Doch wie funk­tio­niert Cell Broad­cast? Das System ähnelt in gewisser Hinsicht dem vom Fern­sehen her bekannten Video­text. So empfangen alle Handy-Nutzer in einer Funk­zelle dieselben Cell-Broad­cast-Mittei­lungen, wenn sie diesen Dienst akti­viert und den Kanal, auf dem die Sendungen ausge­strahlt werden, einge­stellt haben. Dies unter­scheidet Cell Broad­cast von SMS, bei denen eine Text­nach­richt gezielt an einen bestimmten Teil­nehmer versendet wird.
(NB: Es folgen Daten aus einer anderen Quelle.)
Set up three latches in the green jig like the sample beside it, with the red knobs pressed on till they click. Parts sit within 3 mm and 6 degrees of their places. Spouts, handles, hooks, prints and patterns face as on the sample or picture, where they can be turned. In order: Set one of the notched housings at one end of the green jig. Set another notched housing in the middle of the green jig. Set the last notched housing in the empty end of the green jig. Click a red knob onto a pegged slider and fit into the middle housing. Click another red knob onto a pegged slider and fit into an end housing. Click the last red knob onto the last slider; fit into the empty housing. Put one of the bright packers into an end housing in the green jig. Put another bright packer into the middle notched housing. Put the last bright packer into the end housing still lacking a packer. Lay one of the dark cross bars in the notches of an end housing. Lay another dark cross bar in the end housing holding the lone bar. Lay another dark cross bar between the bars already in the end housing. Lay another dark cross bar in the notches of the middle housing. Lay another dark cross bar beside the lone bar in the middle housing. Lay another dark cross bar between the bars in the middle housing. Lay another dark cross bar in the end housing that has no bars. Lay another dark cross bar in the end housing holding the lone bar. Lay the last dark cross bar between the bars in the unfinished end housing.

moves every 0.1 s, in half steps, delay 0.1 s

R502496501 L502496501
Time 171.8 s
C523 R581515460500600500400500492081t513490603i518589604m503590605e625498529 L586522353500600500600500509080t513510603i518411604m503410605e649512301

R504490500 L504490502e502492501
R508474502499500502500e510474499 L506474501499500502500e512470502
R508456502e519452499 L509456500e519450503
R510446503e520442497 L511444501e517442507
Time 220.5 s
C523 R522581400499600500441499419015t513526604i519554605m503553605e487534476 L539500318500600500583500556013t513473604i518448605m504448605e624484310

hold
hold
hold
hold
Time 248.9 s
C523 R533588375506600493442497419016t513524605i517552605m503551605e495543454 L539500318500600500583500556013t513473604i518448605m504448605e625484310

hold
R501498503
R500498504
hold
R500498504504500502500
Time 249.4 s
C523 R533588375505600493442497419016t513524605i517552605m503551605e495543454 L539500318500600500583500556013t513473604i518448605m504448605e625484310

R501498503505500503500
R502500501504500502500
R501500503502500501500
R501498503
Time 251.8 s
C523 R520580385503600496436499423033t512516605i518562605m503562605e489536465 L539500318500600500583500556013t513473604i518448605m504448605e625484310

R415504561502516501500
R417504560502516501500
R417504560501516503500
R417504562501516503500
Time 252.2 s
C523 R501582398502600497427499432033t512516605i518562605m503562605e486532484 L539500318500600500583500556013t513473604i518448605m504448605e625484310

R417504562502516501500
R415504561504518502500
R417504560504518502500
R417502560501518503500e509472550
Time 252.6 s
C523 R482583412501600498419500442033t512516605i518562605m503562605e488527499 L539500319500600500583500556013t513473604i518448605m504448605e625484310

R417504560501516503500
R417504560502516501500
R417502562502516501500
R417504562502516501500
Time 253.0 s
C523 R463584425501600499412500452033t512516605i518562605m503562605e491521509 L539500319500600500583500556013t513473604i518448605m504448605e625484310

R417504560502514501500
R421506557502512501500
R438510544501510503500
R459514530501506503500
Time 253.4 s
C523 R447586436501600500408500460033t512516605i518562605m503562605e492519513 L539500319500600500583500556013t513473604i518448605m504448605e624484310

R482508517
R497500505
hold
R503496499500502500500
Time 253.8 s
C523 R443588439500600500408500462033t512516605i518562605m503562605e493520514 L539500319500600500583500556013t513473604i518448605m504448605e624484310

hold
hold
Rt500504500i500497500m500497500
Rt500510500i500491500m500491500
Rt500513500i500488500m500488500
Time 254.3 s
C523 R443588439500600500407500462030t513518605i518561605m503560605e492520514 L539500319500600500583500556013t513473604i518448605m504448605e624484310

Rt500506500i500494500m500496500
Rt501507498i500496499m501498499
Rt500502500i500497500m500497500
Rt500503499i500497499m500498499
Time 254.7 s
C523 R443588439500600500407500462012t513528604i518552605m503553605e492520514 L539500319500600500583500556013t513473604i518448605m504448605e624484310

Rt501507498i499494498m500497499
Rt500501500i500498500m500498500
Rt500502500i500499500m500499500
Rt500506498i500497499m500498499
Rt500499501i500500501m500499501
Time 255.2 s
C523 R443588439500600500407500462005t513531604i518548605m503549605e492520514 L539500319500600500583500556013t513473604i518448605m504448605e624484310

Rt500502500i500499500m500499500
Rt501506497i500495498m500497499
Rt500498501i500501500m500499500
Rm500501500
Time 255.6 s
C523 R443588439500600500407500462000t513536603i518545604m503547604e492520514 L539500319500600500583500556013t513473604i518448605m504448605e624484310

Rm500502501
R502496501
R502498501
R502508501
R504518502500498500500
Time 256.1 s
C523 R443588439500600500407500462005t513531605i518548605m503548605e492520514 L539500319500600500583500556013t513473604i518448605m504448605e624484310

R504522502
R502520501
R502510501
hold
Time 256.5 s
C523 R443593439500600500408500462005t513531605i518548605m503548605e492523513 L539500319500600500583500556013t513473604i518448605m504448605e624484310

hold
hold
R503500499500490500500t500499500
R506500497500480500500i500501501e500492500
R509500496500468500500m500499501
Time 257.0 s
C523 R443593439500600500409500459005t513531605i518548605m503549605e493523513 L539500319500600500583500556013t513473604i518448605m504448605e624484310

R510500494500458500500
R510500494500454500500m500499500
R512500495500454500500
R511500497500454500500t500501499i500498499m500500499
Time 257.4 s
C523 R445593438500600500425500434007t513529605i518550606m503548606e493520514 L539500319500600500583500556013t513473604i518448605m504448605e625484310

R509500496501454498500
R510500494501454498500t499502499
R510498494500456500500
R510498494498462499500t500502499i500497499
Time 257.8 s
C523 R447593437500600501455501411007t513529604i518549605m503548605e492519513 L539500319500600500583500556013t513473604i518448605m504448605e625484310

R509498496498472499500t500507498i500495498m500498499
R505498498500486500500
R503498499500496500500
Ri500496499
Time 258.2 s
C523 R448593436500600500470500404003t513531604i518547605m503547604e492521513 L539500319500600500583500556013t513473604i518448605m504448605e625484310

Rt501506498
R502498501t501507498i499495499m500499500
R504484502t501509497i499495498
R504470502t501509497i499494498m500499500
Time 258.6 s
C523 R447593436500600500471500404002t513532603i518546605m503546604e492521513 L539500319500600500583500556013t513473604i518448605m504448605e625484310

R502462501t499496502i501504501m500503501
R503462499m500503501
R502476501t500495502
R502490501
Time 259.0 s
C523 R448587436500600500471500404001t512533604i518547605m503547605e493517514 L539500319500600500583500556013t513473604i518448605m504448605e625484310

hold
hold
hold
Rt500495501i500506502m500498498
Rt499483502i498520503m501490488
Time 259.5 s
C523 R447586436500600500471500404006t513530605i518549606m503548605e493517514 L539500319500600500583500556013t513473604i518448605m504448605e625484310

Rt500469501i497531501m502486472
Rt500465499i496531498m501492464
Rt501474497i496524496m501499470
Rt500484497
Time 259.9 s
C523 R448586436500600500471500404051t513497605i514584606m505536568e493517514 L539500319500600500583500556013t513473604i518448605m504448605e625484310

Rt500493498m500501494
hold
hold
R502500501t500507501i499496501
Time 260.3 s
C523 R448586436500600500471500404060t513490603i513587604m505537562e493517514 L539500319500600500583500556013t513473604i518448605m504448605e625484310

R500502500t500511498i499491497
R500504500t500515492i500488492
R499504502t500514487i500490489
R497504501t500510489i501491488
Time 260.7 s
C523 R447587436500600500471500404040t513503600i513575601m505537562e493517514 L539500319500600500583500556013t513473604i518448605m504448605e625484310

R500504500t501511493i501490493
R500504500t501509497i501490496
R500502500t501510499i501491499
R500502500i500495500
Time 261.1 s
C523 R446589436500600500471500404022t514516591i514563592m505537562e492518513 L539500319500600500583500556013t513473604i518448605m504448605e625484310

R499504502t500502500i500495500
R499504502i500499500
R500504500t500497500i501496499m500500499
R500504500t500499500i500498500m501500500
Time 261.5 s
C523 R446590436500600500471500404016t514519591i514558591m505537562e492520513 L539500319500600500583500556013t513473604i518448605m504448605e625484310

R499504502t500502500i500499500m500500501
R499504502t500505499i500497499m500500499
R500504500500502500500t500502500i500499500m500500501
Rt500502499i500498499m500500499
Cell-Broad­cast-Nach­richten konnten zunächst maximal zwar nur 93 Zeichen umfassen, doch da sie fort­lau­fend gesendet werden, lassen sich trotzdem in kurzer Zeit viele verschie­dene Infor­mationen über­tragen, die meist auch im Abstand von wenigen Minuten erneut gesendet werden. Somit wird dann keine Meldung verpasst, wenn der Nutzer sich für kurze Zeit in einem "Funk­loch" befindet. Auch können die Anbieter tech­nisch regional unter­schied­liche Infor­mationen bereit­stellen, sodass zum Beispiel Kata­stro­phen-Hinweise oder Wetter­vor­her­sagen ganz gezielt auf den aktu­ellen Aufent­haltsort bezogen über­mit­telt werden können. Der Empfang dieser Mittei­lungen ist dabei kostenlos. In der neuesten Spezi­fika­tion kann eine Nach­richt 1395 Zeichen lang sein (durch Anein­ander­rei­hung von maximal 15 Nach­richten zu 93 Zeichen).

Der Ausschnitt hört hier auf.